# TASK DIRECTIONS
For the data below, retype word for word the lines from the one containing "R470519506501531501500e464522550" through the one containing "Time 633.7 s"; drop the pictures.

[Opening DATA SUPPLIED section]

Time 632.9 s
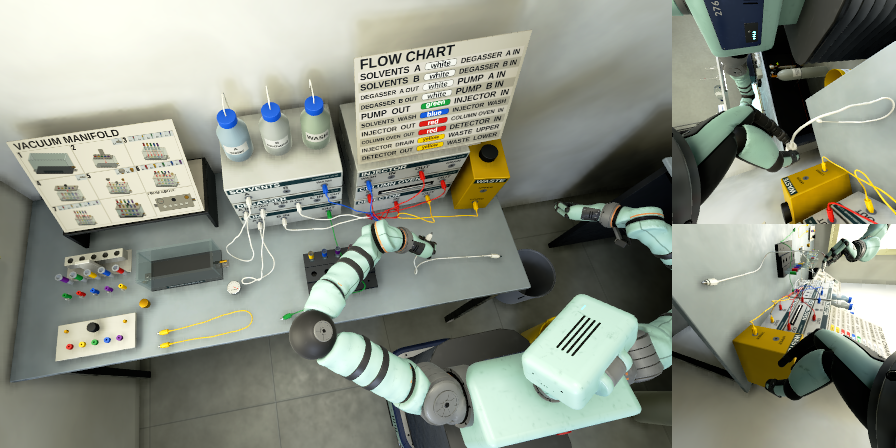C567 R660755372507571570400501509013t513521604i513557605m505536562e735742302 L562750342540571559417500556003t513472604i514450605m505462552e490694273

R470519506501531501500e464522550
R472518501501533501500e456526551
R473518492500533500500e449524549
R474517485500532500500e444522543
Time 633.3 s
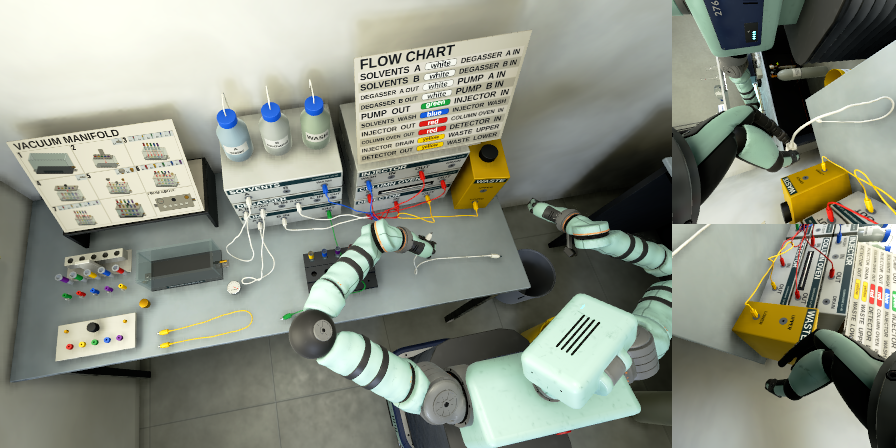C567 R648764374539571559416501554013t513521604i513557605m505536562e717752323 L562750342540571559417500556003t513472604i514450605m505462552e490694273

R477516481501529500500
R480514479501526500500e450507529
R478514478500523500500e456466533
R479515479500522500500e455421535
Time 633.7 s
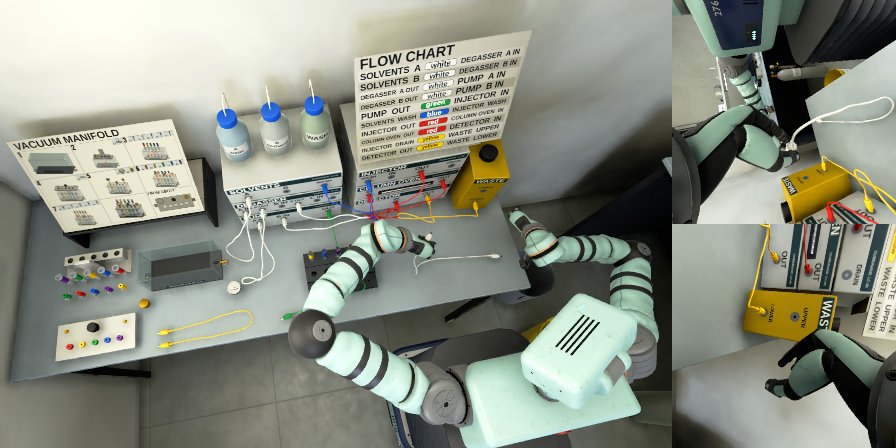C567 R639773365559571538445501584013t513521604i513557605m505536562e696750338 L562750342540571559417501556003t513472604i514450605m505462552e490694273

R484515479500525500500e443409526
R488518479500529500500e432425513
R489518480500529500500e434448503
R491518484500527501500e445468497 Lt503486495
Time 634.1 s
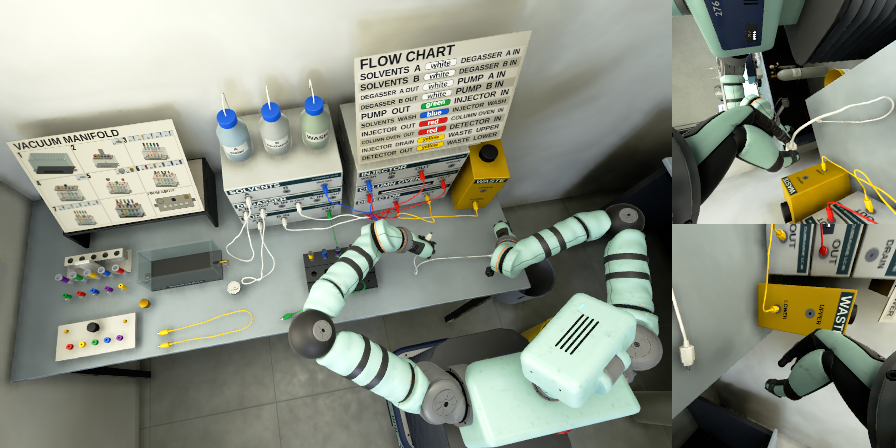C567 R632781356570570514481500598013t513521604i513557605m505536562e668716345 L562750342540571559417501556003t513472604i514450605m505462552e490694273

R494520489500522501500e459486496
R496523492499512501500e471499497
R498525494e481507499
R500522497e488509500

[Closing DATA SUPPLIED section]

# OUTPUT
R470519506501531501500e464522550
R472518501501533501500e456526551
R473518492500533500500e449524549
R474517485500532500500e444522543
Time 633.3 s
C567 R648764374539571559416501554013t513521604i513557605m505536562e717752323 L562750342540571559417500556003t513472604i514450605m505462552e490694273

R477516481501529500500
R480514479501526500500e450507529
R478514478500523500500e456466533
R479515479500522500500e455421535
Time 633.7 s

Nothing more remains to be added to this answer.